The results for our standard platform (Pentium MMX 200 MHz) are shown below:

| Test                            | no cache | cached   | cache effect |
|---------------------------------|----------|----------|--------------|
| CPU test: first load.           | 882 us   |          |              |
| CPU test: ICache effect         | 869 us   | 136.4 us | 6.4          |
| MEM write test                  | 400 us   | 392.3 us | 1.02         |
| MEM read test                   | 658 us   | 399.0 us | 1.7          |
| Average caching effect (CPU and | I MEM)   |          | 3.0          |

On the beagle platform, the same test gives following results:

| Test                                 | no cache | cached  | cache effect |
|--------------------------------------|----------|---------|--------------|
| CPU test: first load.                | 399.5 us |         |              |
| CPU test: ICache effect              | 230.1 us | 31.5 us | 7.3          |
| MEM write test                       | 29.1 us  | 21.1 us | 1.4          |
| MEM read test                        | 44.2 us  | 21.2 us | 2.1          |
| Average caching effect (CPU and MEM) |          |         | 3.6          |

The results show similar behaviour as on the Pentium MMX 200MHz:

- Instruction cache has most impact on performance (you need to get each instruction from RAM, while there are always less than one memory accesses for each instruction). Remark that this test is built on purpose and thus an extreme worst case that in practice will never occur (you will never have >100KB instructions without loops in real environments).
- Write can be postponed, so it has less impact
- As read is blocking, it has more impact than the writes.



# Dedicated Systems

## **RTOS Evaluation Project**

Doc: EVA-2.9-TST-QNX-ARM-65

Issue: draft 3.10

If we compare the Beagle platform with our standard evaluation platform (Pentium MMX 200MHz) then we can conclude:

- The memory accesses on the Beagle platform are much faster than on the Pentium reference platform by a factor of 10 to 15. When cached, the difference is even more impressing
- Instruction loading outside the cache is not that fast compared with the Pentium. This will of course depend on the type of code. As the x86 has variable instruction lengths, most of the time the generated assembler code on the Pentium will be compacter and thus relatively faster to load.
- The performance differences between both boards depends largely on the type of the test and if cached or not. In the worst case, the 1GHz ARM is only marginally faster than the Pentium MMX 200MHz (un-cached instruction loading), but in the best case the difference is about a factor of 8 (cached writes). Thus, the relative performance between both platforms will enormously depend on the test scenario!
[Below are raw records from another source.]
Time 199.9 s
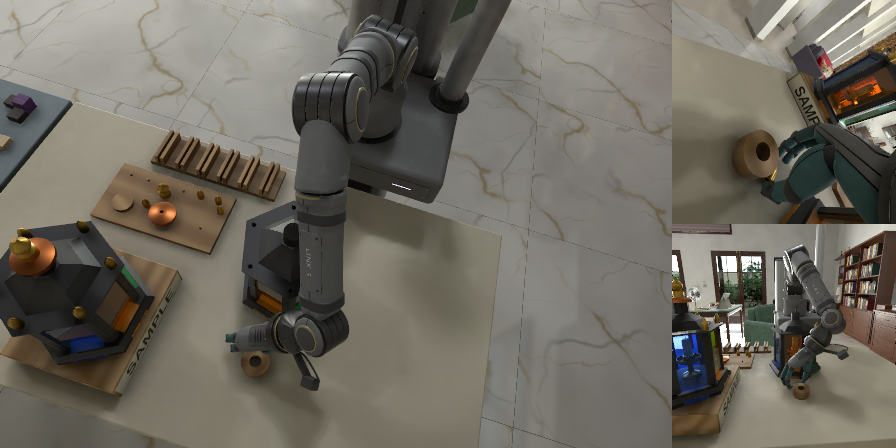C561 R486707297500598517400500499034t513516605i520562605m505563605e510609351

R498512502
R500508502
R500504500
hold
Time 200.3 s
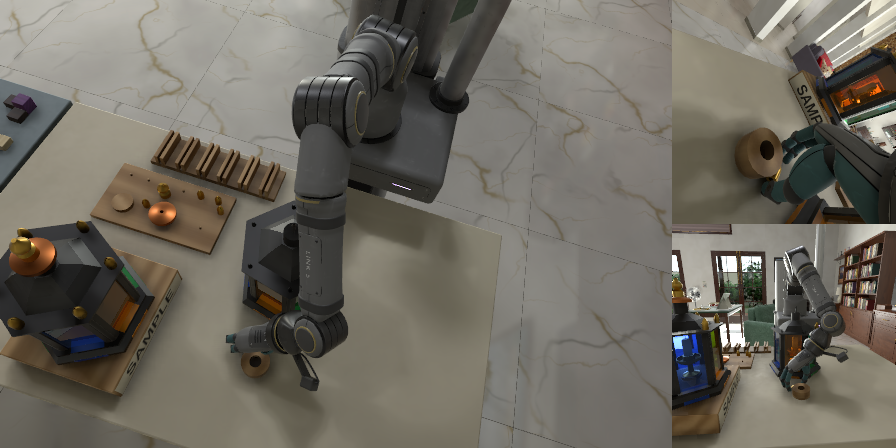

Because of the serious impact caused by not having your instructions in the cache, you should take extra safety margins in real-time behaviour (worst case is less predictable) on this platform.

Remark as well that the first load of code introduces some extra delay.

## 4.2 Clock tests (CLK)

The clock test measures the time that an operating system needs to handle its clock interrupt. On the tested platform, the clock tick interrupt is set on the highest hardware interrupt level, interrupting any other thread or interrupt handler.

### 4.2.1 Operating system clock setting (CLK-B-CFG)

This test is done in order to examine the setting of the clock tick period in the operating system. This test shows the default clock timing as they are set by the OS.

For this test, the nanosleep() POSIX function call is used. Following POSIX, the delay should be based on the clock tick. The "nanosleep" function always pauses for at least its specified time, but however it can take up to one clock tick more than its specified time until the process becomes run-able again.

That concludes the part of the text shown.